Anisotropic scaling of the two-dimensional Ising model II: surfaces and boundary fields

TL;DR

This paper investigates how surfaces and boundary fields influence the anisotropic 2D Ising model, confirming theoretical predictions and extending results to antiferromagnetic cases in finite and scaling limits.

Contribution

It provides explicit calculations of boundary effects on the anisotropic Ising model, validating scaling and conformal theories, and extends findings to antiferromagnetic systems.

Findings

Anisotropic couplings affect scaling functions via a generalized aspect ratio.

Open and staggered boundary conditions become equivalent in the scaling limit.

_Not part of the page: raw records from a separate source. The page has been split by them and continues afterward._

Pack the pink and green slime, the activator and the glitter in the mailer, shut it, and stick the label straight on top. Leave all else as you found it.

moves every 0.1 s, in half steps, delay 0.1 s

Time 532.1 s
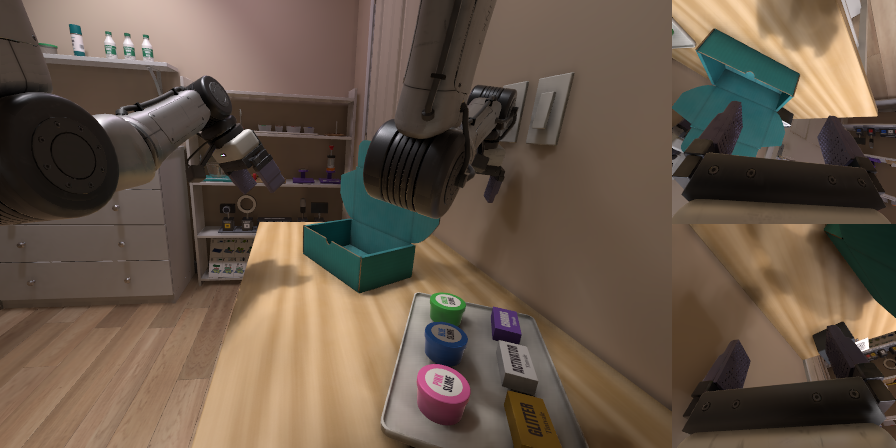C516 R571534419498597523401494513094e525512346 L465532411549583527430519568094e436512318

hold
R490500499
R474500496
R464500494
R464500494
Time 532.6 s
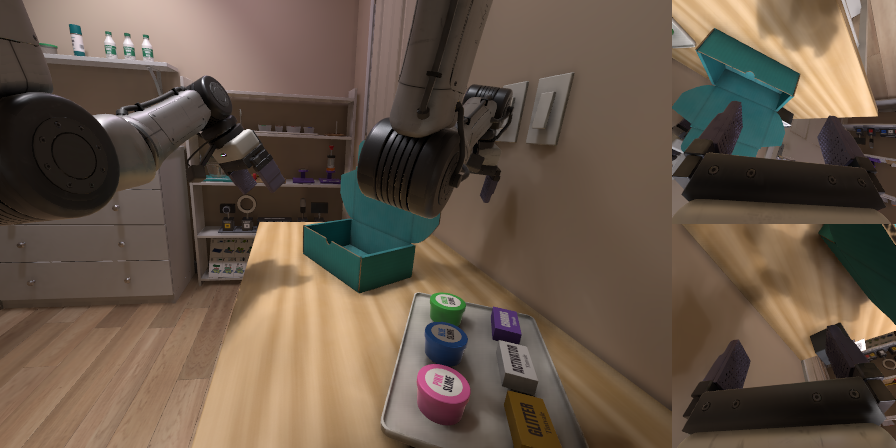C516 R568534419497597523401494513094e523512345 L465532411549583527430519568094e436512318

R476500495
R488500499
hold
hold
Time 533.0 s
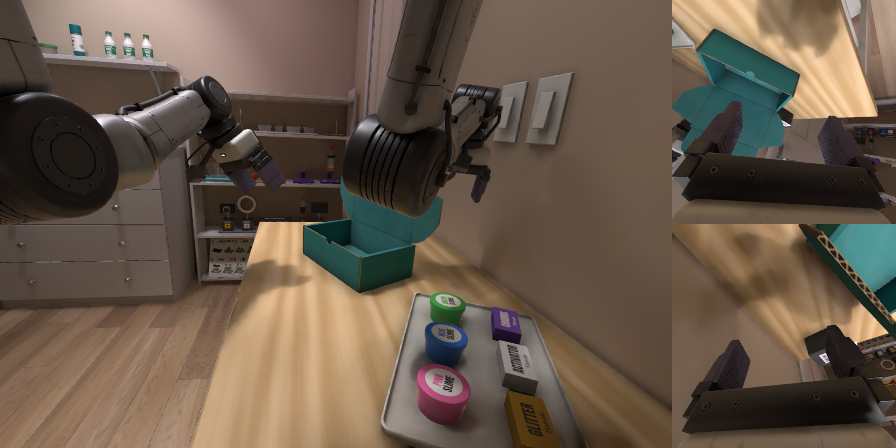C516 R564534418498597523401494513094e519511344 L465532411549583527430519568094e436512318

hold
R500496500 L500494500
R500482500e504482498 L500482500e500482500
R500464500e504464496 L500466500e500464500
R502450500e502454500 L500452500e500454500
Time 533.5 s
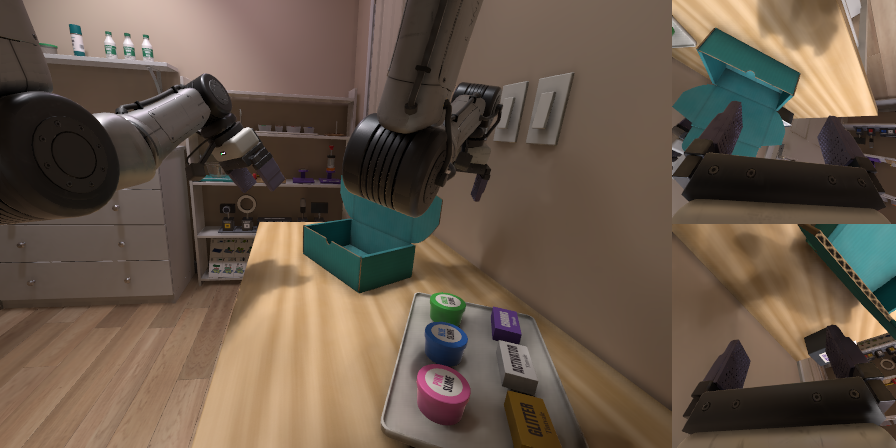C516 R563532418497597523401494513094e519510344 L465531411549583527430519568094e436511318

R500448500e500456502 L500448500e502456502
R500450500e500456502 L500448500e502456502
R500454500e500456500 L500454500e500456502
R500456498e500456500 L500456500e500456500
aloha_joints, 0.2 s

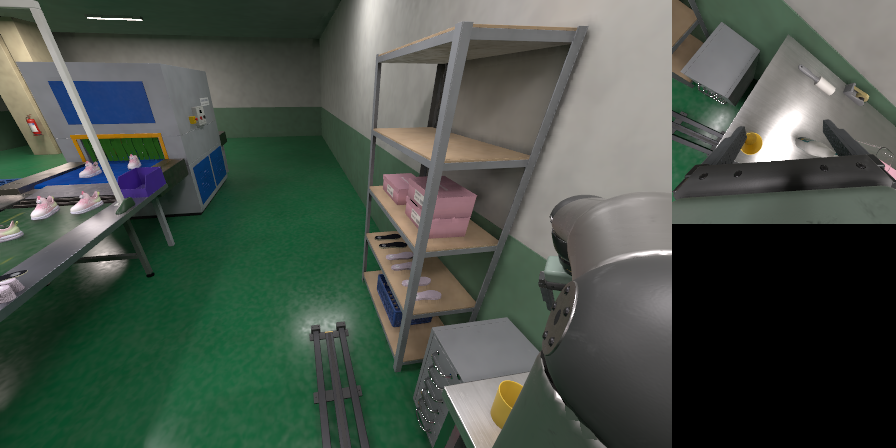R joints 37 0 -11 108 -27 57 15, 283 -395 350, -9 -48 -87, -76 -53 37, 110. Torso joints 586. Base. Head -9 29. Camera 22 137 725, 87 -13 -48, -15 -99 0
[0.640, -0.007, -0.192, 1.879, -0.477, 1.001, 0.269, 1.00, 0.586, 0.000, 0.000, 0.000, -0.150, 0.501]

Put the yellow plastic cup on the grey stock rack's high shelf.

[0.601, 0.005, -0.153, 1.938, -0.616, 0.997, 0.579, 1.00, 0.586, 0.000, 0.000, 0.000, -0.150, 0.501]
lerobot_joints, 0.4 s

Surface tension emerges due to antiperiodic boundaries with symmetry-breaking fields.

Abstract

Based on the results published recently [SciPost Phys. 7, 026 (2019)], the influence of surfaces and boundary fields are calculated for the ferromagnetic anisotropic square lattice Ising model on finite lattices as well as in the finite-size scaling limit. Starting with the open cylinder, we independently apply boundary fields on both sides which can be either homogeneous or staggered, representing different combinations of boundary conditions. We confirm several predictions from scaling theory, conformal field theory and renormalisation group theory: we explicitly show that anisotropic couplings enter the scaling functions through a generalised aspect ratio, and demonstrate that open and staggered boundary conditions are asymptotically equal in the scaling regime. Furthermore, we examine the emergence of the surface tension due to one antiperiodic boundary in the system in the presence of symmetry breaking boundary fields, again for finite systems as well as in the scaling limit. Finally, we extend our results to the antiferromagnetic Ising model.